The parties in this case agreed that "[a]ny dispute, controversy, claims, demands, losses, damages, actions or causes of action. . . arising out of or relating in any way to this Rider, or to the sale or solicitation of this Rider, shall be settled by arbitration under the provision of the Federal Arbitration Act." Although Mrs. Reno argues she did not know she was agreeing to this provision, as previously noted, she is presumed to have read and agreed to what she signed. Giles v. Allstate Ins. Co., Inc., 871 S.W.2d 154, 157 (Tenn.Ct.App. 1993). The Supreme Court in Taylor held that "[w]hen a contract is controlled by the FAA and contains a broad arbitration clause, claims of fraudulent inducement are subject to arbitration." Taylor, 142 S.W.3d at 282; see also Berkley v. H R Block Eastern Tax Services, Inc., 30 S.W.3d 341, 344 (Tenn.Ct.App. 2000); Frizzell Construction Co., Inc. v. Gatlinburg, L.L.C., 9 S.W.3d 79, 84 (Tenn. 1999); Hubert v. Turnberry Homes, LLC, No. M2005-00955-COA-R3-CV, 2006 WL 2843449 (Tenn.Ct.App. M.S., Oct. 4, 2006).
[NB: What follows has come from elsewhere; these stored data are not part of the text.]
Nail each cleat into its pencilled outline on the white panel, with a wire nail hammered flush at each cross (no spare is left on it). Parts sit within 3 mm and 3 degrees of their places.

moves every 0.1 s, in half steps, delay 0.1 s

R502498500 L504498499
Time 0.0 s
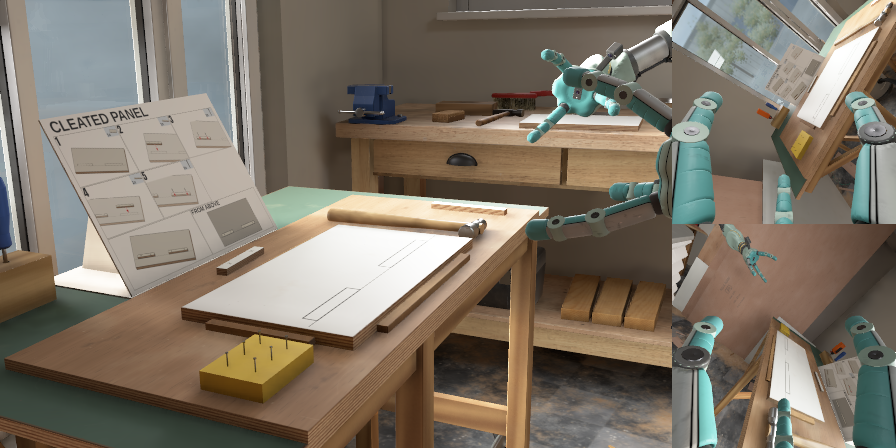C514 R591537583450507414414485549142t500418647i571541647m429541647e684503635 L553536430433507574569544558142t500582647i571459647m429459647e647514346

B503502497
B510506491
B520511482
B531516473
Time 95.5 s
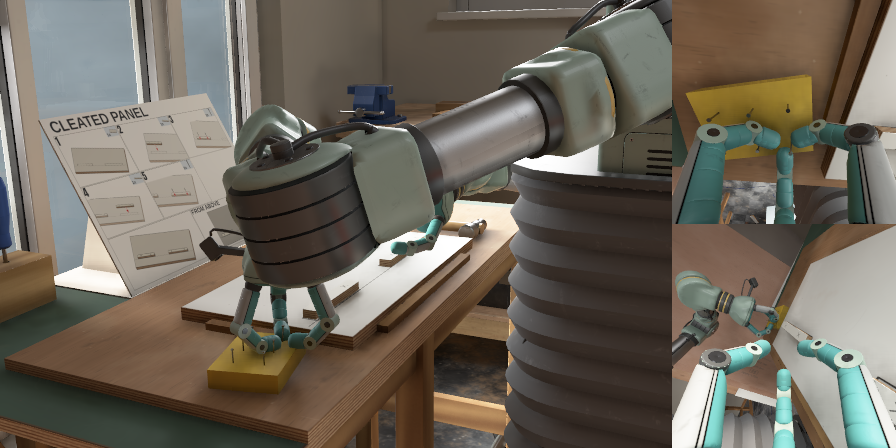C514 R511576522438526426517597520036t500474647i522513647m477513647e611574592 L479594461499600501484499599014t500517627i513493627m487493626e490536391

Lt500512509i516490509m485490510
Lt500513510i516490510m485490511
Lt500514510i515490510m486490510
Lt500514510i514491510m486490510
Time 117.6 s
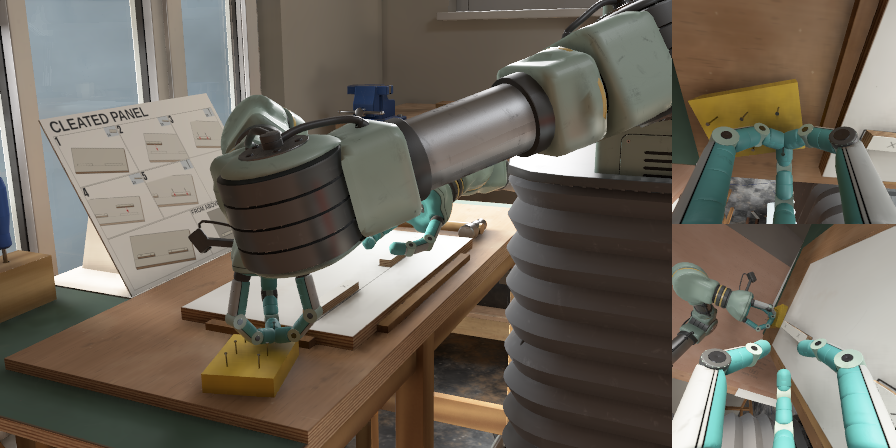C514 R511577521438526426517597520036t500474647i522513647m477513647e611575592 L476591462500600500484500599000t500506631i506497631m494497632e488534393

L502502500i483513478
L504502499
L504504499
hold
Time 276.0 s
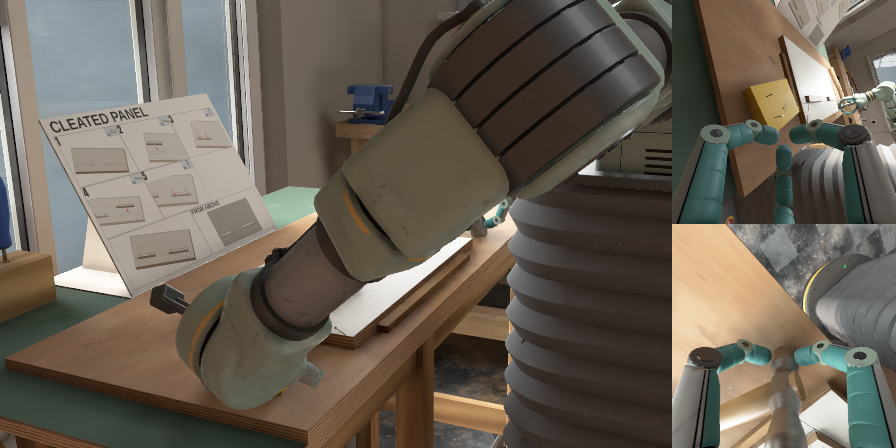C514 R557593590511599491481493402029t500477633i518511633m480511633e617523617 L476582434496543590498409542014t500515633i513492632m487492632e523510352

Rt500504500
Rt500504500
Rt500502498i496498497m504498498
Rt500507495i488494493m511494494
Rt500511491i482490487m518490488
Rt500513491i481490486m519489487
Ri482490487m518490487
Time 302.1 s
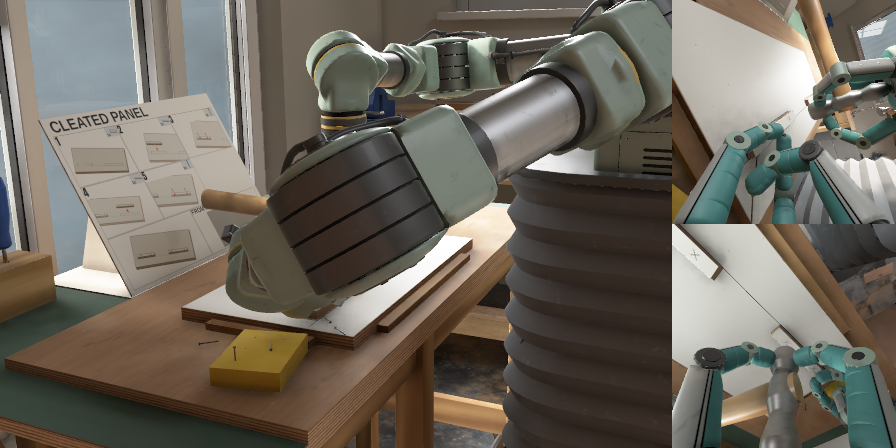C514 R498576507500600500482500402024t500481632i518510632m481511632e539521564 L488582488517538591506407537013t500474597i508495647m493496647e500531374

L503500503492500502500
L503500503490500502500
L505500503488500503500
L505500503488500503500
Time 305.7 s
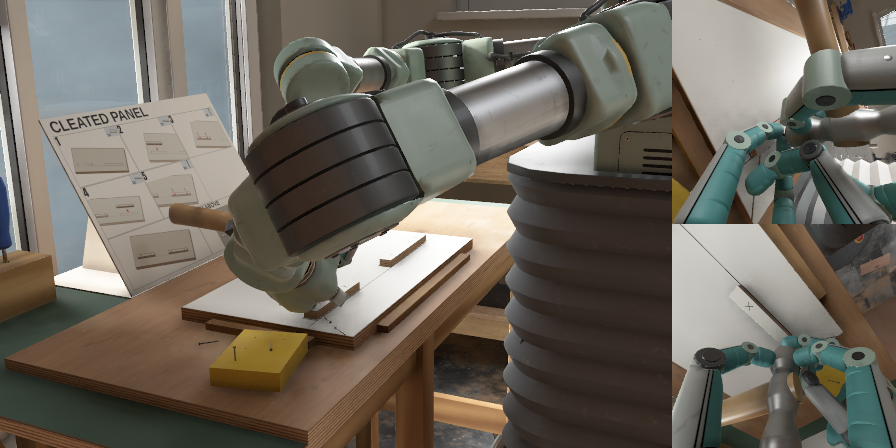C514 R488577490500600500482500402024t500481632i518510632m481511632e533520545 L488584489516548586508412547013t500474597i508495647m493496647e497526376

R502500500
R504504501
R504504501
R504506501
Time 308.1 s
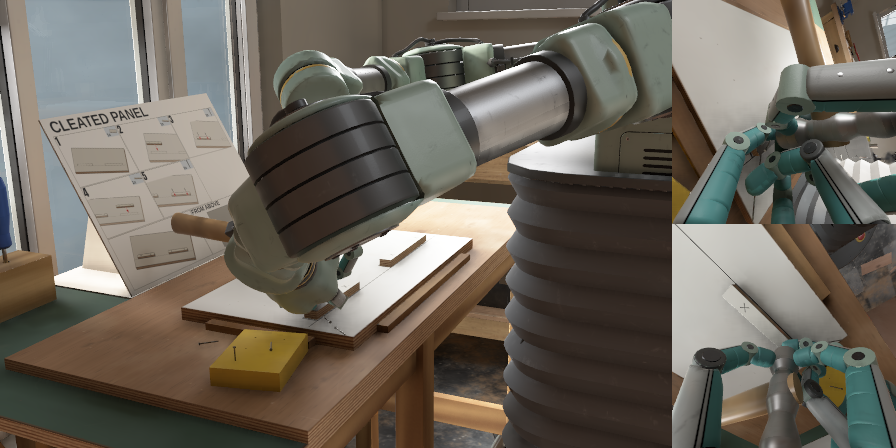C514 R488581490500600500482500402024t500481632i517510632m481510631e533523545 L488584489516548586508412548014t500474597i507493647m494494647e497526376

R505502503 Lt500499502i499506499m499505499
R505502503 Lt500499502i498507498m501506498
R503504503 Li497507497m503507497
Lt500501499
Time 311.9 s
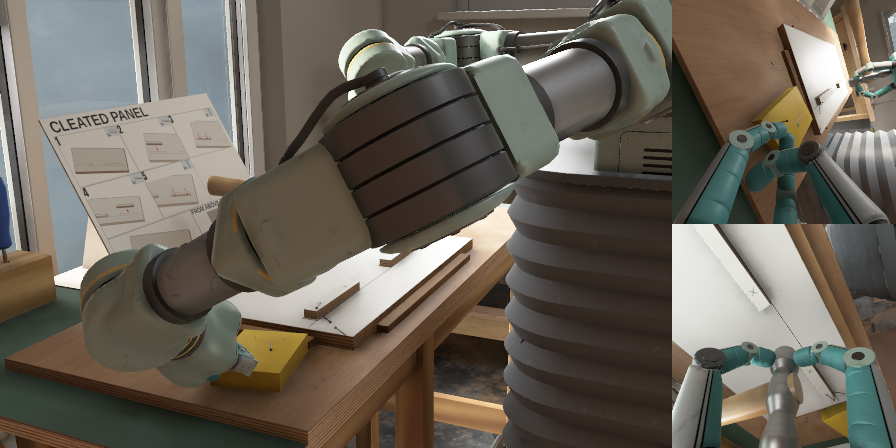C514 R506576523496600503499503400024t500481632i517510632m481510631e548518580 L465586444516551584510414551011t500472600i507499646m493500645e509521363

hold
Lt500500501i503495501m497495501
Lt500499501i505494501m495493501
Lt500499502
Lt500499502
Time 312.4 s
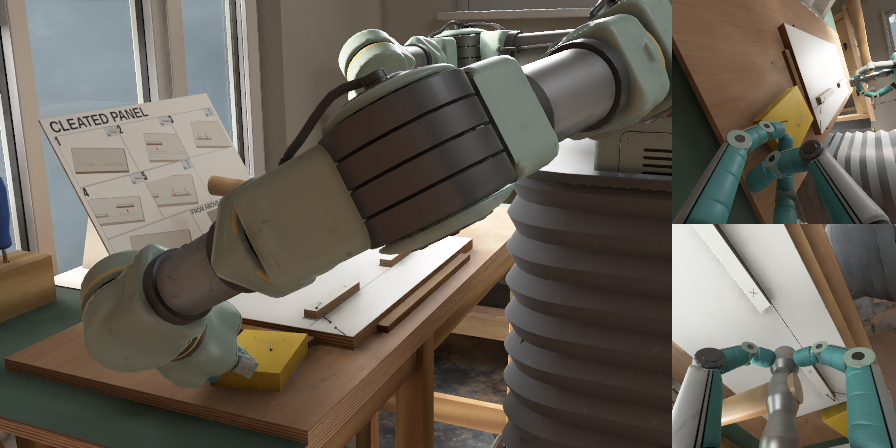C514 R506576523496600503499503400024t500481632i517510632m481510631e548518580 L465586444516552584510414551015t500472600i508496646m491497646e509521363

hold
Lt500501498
Thus, as did the Court in Taylor, we find that the parties agreed to arbitrate a claim of fraudulent inducement and are bound to do so.
V. Conclusion
For the aforementioned reasons, we hold that the arbitration provision in the Rider agreement entered into between the parties is enforceable, and that the trial court erred in refusing to grant SunTrust's motion to compel arbitration. We vacate the trial court's judgment and remand for the entry of an order requiring arbitration. Costs on appeal are assessed to the Appellee, Linda Reno.